Een digitaal platform voor architectuur, engineering en bouw wordt heel belangrijk voor de sector en zal de business helemaal hervormen.

“Het platform wordt een alomtegenwoordige digitale spiegel van de bebouwde omgeving. Het wordt een rechtstreekse connectie tussen de ruimte, de mensen en degenen die dat ontwerpen. We krijgen een systeem waarin de vorm de data zal volgen. Zulke platformen maken compleet nieuwe businessmodellen mogelijk. Ontwerpen zullen via platformen ontstaan. We zullen producten zien ontstaan. Elk product wordt afgestemd op een bepaalde doelgroep. We zien ontwerpen ontstaan waarop mensen van een bepaalde leeftijdsgroep bepaalde kenmerken wordt toegekend, waaruit hun woonbehoeften ontstaan. We zullen ons afvragen waar de klanten nood aan hebben, waar ze waarde aan hechten en wat we hen kunnen verkopen. Zodra we dat weten, praten we over producten. Maar op termijn willen we dat product misschien niet langer verkopen, maar het ter beschikking stellen als een dienst. De geïndustrialiseerde bouwnijverheid zal ruimte verkopen als een dienst.”

Aanzet

Wereldwijd bestaan er al verschillende aanzetten voor digitale platformen voor de bouwsector.

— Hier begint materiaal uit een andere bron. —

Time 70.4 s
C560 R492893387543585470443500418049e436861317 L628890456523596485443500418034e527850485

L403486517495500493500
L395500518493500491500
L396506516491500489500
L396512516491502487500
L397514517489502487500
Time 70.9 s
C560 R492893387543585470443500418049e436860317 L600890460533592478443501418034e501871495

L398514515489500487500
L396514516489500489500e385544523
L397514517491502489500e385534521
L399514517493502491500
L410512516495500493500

“De bouwnijverheid heeft businesspatronen die niet te vergelijken zijn met andere sectoren. We zijn veel complexer, veel groter, wereldwijd veel meer gespreid en we hebben een heel lange geschiedenis. Een platform voor de bouwsector biedt veel mogelijkheden. We moeten alleen maar de ontbrekende standaarden creëren die het mogelijk maken om informatie door te sturen naar onze sector. In combinatie met elkaar zullen de platformen het bouwecosysteem transformeren. Het platform dat werd uitgewerkt in Singapore gaat ervan uit dat tot 70% aan arbeidskracht op de werven kan worden uitgespaard. Na de industrialisatie krijgen we ook een compleet ander type bedrijf. Laat het ons een assembleur noemen, zoals in de auto-industrie. Volgens het McKinsey-rapport zal 15% van het vastgoed worden gebouwd door zo’n assembleur tegen 2035. Mijn belangrijkste advies is dan ook: ga zo snel mogelijk mee met die digitale uitdagingen. Hou je klaar en wees flexibel. De wereld daarbuiten is onvoorspelbaar. We weten niet wanneer het allemaal op ons afkomt, maar we zullen er wel klaar voor moeten zijn.”